Finout makes the cost of coding agents visible by team
The FinOps integration converts Codex Enterprise credits into contract-specific dollar costs and allocates spending across people, teams and products.

Coding agents are becoming a material operating expense, but many companies still cannot determine which teams or products are generating the bill. Finout is adding that missing financial layer.
What happened
The cloud-cost-management startup launched an integration that converts OpenAI Codex Enterprise usage credits into dollar costs based on each customer’s contract.
Companies can allocate spending by employee, engineering team, product, model and reasoning level. They can also combine Codex costs with usage from Anthropic, Cursor, other OpenAI services and major cloud providers.
The read-only integration pulls usage information through the Codex Analytics API and does not access customer prompts or source code. It can alert teams when changes such as using higher reasoning settings create unexpected increases in cost.
Finout describes the product as the first native FinOps integration of its kind, but that competitive claim has not been independently verified.
Why it matters
AI coding tools are changing software economics. An engineer’s effective cost can now include substantial model usage, especially when agents run long tasks or operate with high reasoning settings.

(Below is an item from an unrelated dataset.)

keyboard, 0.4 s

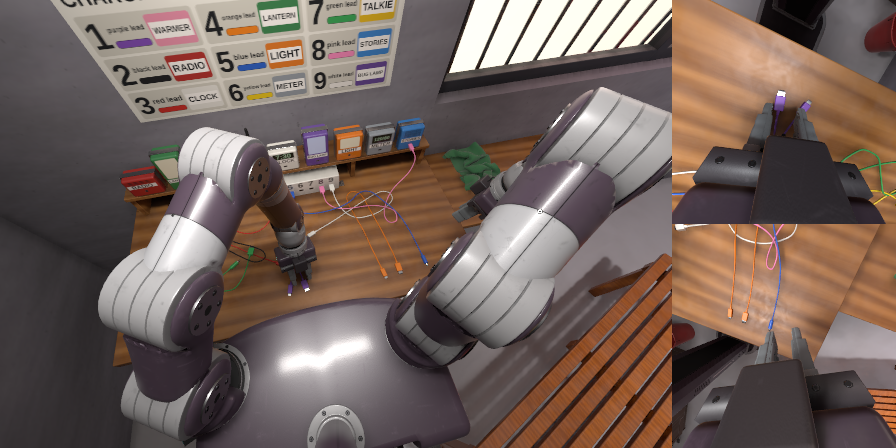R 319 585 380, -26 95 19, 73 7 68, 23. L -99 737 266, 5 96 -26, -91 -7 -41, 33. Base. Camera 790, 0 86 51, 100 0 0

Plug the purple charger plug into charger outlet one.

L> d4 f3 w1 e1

Finance and engineering leaders need to connect that spending with actual output, such as products, pull requests or customer features.
The bigger picture
AI-cost observability could become a new software category alongside traditional cloud FinOps. The most valuable platforms will not merely report a bill; they will help companies understand which workloads create value and where cheaper models or workflow changes can reduce spending.
Finout’s opportunity depends on agent usage becoming large and complex enough that companies need an independent management layer rather than the dashboards supplied by model vendors.